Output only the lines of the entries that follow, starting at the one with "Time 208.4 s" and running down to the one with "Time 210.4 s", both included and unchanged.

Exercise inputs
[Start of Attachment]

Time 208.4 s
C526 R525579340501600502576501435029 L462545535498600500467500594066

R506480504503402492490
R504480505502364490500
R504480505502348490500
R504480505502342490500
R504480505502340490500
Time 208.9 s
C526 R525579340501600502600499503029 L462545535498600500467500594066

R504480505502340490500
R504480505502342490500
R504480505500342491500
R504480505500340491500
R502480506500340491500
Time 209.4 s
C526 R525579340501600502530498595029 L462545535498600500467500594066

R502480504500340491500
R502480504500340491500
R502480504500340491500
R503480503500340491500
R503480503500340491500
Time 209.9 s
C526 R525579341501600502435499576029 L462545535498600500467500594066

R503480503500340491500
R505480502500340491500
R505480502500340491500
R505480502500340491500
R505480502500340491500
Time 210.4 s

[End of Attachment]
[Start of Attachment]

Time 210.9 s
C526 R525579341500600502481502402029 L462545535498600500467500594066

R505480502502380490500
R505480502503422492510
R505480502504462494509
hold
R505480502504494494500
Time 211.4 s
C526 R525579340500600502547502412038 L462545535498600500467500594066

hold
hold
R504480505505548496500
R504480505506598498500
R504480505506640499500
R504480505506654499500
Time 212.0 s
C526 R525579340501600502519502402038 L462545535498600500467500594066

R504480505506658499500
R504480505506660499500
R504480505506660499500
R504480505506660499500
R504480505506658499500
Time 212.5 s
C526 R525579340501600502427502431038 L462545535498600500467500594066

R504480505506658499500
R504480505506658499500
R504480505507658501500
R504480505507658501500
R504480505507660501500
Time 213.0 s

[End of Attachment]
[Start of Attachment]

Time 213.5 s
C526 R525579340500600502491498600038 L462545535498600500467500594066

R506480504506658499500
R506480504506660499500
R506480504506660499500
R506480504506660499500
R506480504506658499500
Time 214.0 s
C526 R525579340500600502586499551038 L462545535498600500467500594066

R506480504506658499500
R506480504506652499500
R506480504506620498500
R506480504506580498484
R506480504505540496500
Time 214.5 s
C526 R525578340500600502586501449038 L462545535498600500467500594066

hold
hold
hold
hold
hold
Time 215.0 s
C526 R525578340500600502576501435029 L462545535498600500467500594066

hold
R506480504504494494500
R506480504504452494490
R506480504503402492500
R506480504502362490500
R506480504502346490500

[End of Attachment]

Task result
Time 208.4 s
C526 R525579340501600502576501435029 L462545535498600500467500594066

R506480504503402492490
R504480505502364490500
R504480505502348490500
R504480505502342490500
R504480505502340490500
Time 208.9 s
C526 R525579340501600502600499503029 L462545535498600500467500594066

R504480505502340490500
R504480505502342490500
R504480505500342491500
R504480505500340491500
R502480506500340491500
Time 209.4 s
C526 R525579340501600502530498595029 L462545535498600500467500594066

R502480504500340491500
R502480504500340491500
R502480504500340491500
R503480503500340491500
R503480503500340491500
Time 209.9 s
C526 R525579341501600502435499576029 L462545535498600500467500594066

R503480503500340491500
R505480502500340491500
R505480502500340491500
R505480502500340491500
R505480502500340491500
Time 210.4 s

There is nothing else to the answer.